At the same time, American Jews have traditionally been in tune with their counterparts to the north in Canada, but for the most part they know very little about Mexico’s Jewish community south of the border.
It’s a story which deserves much more attention from American Jewry.
On the one hand, the Mexican Jewish community is a small minority — 41,000 people out of the country’s total population of 129 million — mostly living in Mexico City, a capital with high crime rates and threats to personal safety. But on the other hand, it is a thriving community where 95 percent of Jewish children attend Jewish day schools and members embody Jewish life in a pluralistic and empowering way.
In Mexico, almost half of Jewish children are involved in a youth movement and nearly every one of them spends the summer in Israel at age 16, either through school or their youth movement.
Consider that while knowing that in the Jewish community in the US, 53% of Jewish Millennials feel their connection to their Jewish identity is diminished when compared to their parents’ attachment, The Barna Group found in 2017. In fact, ever since the Pew Research Center published a high-profile study in 2013 which revealed that 22% of American Jews — including 32% of Millennials — describe themselves as having “no religion,” the subject of declining Jewish identity has remained at the forefront of communal priorities and concerns.

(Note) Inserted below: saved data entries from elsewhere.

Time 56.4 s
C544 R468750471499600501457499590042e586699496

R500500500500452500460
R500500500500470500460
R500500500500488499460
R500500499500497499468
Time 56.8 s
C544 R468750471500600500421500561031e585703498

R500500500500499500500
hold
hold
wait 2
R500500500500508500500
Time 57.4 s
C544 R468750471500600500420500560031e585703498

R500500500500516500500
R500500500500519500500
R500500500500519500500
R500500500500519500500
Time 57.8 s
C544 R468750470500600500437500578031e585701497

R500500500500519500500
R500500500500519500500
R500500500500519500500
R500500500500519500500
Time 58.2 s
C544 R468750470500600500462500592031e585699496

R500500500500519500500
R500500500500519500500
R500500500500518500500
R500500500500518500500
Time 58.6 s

As American Jewry grapple with that challenge, Mexico’s Jewish community provides an unexpected paradigm for thriving Jewish life and meaningful connections with Israel. Even more powerfully, American Jews can relatively easily witness that paradigm in action firsthand.

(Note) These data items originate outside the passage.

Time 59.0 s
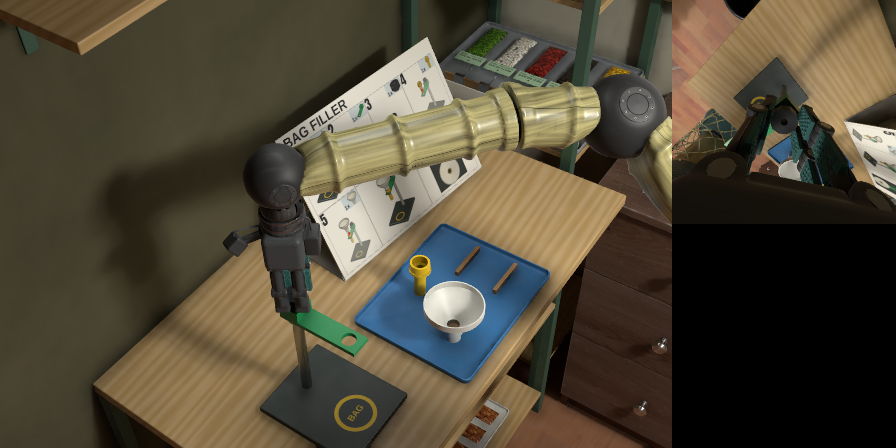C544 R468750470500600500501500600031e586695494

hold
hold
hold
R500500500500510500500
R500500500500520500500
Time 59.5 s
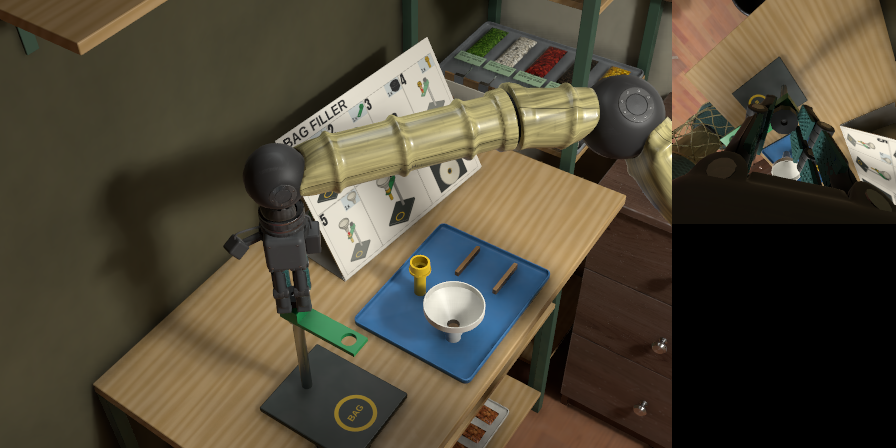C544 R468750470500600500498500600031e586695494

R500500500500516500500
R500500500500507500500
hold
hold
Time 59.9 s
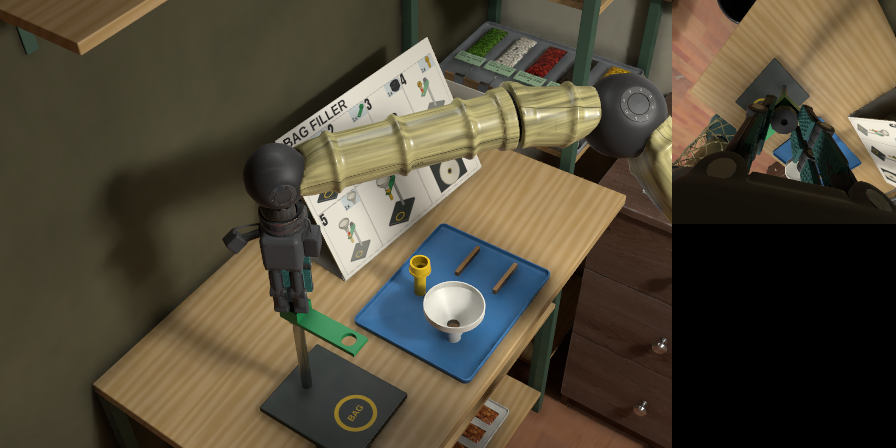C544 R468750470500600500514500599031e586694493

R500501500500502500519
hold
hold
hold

Seizing this opportunity, The Jewish Agency for Israel is currently leading its first-ever mission to Mexico in order to provide a unique view into a community that puts a strong and successful focus on Jewish education, Jewish identity, and Israel engagement. To date, American Jews have lacked this thorough perspective on their southern neighbor. Now, they can start discussing a different kind of wall: the wall of unawareness between the American and Mexican Jewish communities, and the need to break it down.

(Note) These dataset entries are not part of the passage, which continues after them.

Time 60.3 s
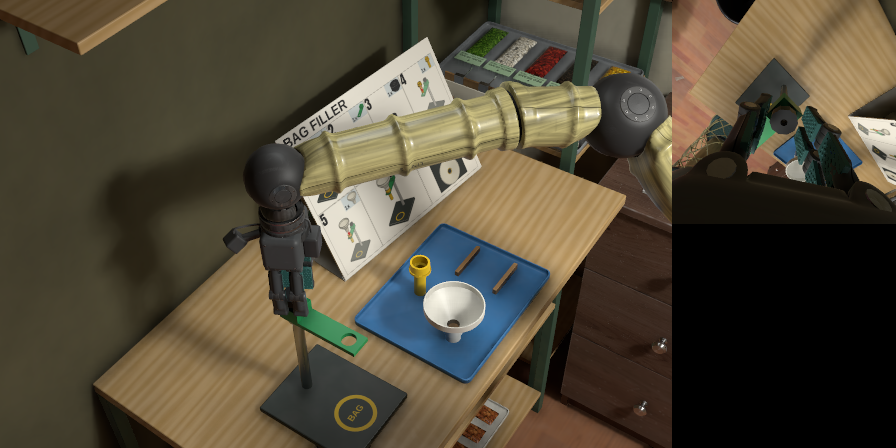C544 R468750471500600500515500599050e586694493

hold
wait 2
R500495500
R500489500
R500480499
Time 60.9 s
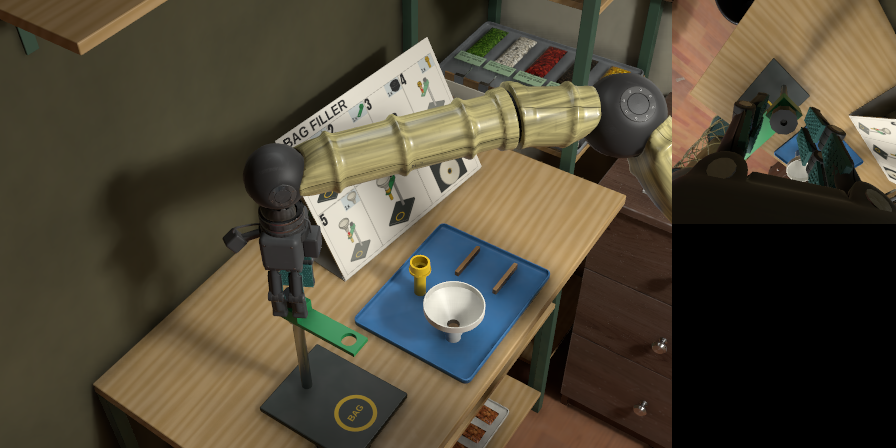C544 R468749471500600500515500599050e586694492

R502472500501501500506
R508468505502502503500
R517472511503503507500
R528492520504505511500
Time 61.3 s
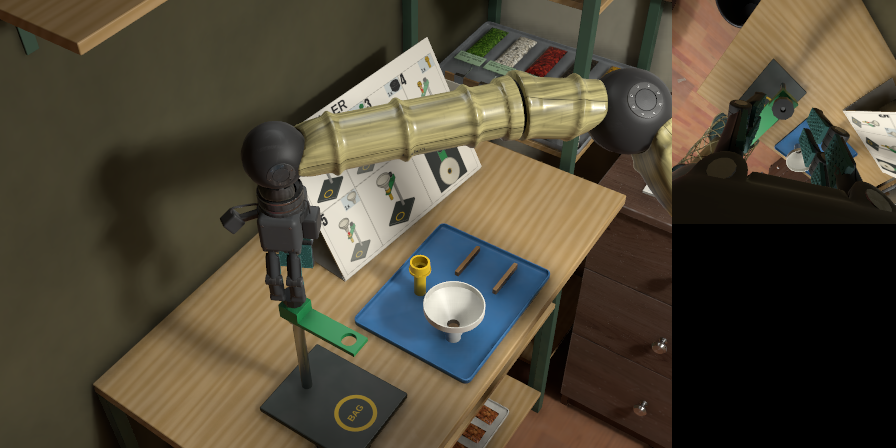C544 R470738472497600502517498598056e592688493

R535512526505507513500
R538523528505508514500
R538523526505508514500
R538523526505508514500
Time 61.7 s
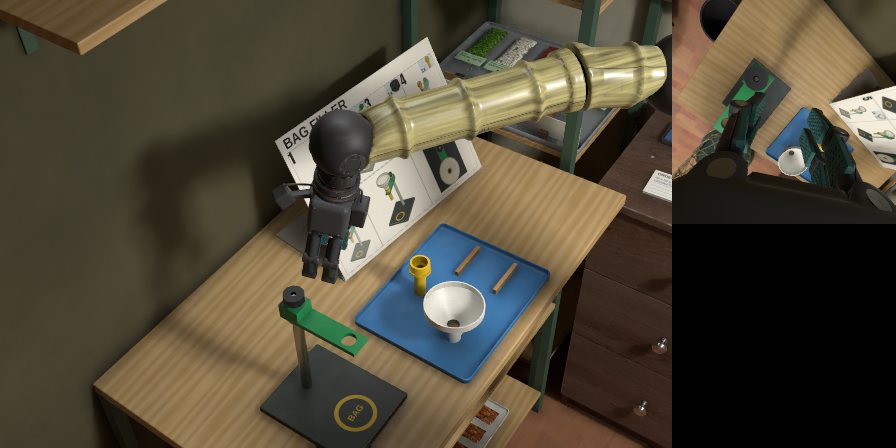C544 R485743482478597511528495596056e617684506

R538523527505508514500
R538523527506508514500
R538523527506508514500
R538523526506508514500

The mission to Mexico represents the very essence of The Jewish Agency’s broader mission: to help people find their way into Jewish life and forge meaningful connections with Israel. The Jewish Agency puts this mission into action on the ground in Mexico in a variety of ways which advance those goals, including through the Jewish youth programs in Mexico supported and managed by Bitui, our educational resource center, which in partnership with the local Jewish community established a local organization with its own board that holds the provision of informal Jewish education; through the Oaxaca center of Project TEN, The Jewish Agency program that brings young Jewish adults from around the world to volunteer in Israel or developing regions; through the successful 15-year partnership between Mexico-Eshkol-and Northeastern New York as part of The Jewish Agency’s Partnership2Gether Peoplehood Platform; through the work of local Jewish Agency shlichim (Israeli emissaries) in different Mexican communities; and through the experiences of Mexican young adults who have experienced Israel with Jewish Agency partner programs such as Birthright Israel and Masa Israel Journey.
Those attending the mission will get an up-close look at that wide range of programming. They will return to the US with new insights which can enhance Jewish life and connections to Israel in their own communities.
This trip represents an unprecedented opportunity to learn and to be inspired right in the backyard of the largest Jewish community outside of Israel. The Jewish future in Mexico is a bright one, and as American Jews face defining questions about their own community, they would be well-served taking a page from the playbook of their brothers and sisters to the south. May’s mission is a crucial step in that journey.
For just a moment, consider putting off yet another round in the heated debate about the border wall. Instead, redirect that energy towards breaking down the wall of unawareness standing between American and Mexican Jews.